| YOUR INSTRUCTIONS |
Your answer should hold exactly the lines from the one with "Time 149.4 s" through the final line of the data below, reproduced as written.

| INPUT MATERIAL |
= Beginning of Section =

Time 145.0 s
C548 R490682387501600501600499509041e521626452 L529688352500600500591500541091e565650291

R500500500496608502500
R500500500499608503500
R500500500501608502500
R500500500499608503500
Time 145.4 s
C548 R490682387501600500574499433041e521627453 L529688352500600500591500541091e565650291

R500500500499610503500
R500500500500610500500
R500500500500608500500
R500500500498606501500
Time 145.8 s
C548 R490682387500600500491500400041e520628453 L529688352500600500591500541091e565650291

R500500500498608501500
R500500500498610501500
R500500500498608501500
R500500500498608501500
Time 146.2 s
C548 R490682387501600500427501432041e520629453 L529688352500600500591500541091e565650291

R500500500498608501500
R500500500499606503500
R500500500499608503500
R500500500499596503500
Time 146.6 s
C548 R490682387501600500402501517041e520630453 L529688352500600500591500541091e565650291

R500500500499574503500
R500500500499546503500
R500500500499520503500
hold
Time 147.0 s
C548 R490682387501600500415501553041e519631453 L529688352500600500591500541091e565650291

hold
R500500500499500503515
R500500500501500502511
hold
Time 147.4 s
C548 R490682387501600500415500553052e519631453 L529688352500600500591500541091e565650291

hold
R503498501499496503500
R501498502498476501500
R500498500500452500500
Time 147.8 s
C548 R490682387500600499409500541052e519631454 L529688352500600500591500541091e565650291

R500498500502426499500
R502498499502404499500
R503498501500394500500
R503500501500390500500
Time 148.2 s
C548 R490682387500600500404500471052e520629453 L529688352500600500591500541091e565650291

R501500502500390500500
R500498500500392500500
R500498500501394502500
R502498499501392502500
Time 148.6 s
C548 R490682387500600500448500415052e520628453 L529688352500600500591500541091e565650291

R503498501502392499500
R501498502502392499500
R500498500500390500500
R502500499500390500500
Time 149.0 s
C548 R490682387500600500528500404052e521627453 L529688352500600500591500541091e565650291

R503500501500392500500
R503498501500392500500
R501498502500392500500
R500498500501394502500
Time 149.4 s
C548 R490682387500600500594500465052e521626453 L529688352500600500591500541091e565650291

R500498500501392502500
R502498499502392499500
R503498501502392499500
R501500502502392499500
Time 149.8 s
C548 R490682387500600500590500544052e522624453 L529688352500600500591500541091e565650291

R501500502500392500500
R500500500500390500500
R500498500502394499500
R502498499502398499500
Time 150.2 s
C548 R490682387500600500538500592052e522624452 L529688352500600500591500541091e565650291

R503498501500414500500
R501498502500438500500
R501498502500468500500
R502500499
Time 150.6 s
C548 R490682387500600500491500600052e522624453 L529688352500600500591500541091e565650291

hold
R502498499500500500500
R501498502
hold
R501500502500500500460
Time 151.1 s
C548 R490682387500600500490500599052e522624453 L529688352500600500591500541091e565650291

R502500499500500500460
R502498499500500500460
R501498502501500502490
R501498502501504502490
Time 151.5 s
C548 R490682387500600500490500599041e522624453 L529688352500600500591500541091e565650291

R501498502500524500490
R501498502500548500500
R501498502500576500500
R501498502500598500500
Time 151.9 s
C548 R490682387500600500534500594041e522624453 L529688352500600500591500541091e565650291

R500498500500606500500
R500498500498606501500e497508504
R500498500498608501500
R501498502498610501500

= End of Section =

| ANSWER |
Time 149.4 s
C548 R490682387500600500594500465052e521626453 L529688352500600500591500541091e565650291

R500498500501392502500
R502498499502392499500
R503498501502392499500
R501500502502392499500
Time 149.8 s
C548 R490682387500600500590500544052e522624453 L529688352500600500591500541091e565650291

R501500502500392500500
R500500500500390500500
R500498500502394499500
R502498499502398499500
Time 150.2 s
C548 R490682387500600500538500592052e522624452 L529688352500600500591500541091e565650291

R503498501500414500500
R501498502500438500500
R501498502500468500500
R502500499
Time 150.6 s
C548 R490682387500600500491500600052e522624453 L529688352500600500591500541091e565650291

hold
R502498499500500500500
R501498502
hold
R501500502500500500460
Time 151.1 s
C548 R490682387500600500490500599052e522624453 L529688352500600500591500541091e565650291

R502500499500500500460
R502498499500500500460
R501498502501500502490
R501498502501504502490
Time 151.5 s
C548 R490682387500600500490500599041e522624453 L529688352500600500591500541091e565650291

R501498502500524500490
R501498502500548500500
R501498502500576500500
R501498502500598500500
Time 151.9 s
C548 R490682387500600500534500594041e522624453 L529688352500600500591500541091e565650291

R500498500500606500500
R500498500498606501500e497508504
R500498500498608501500
R501498502498610501500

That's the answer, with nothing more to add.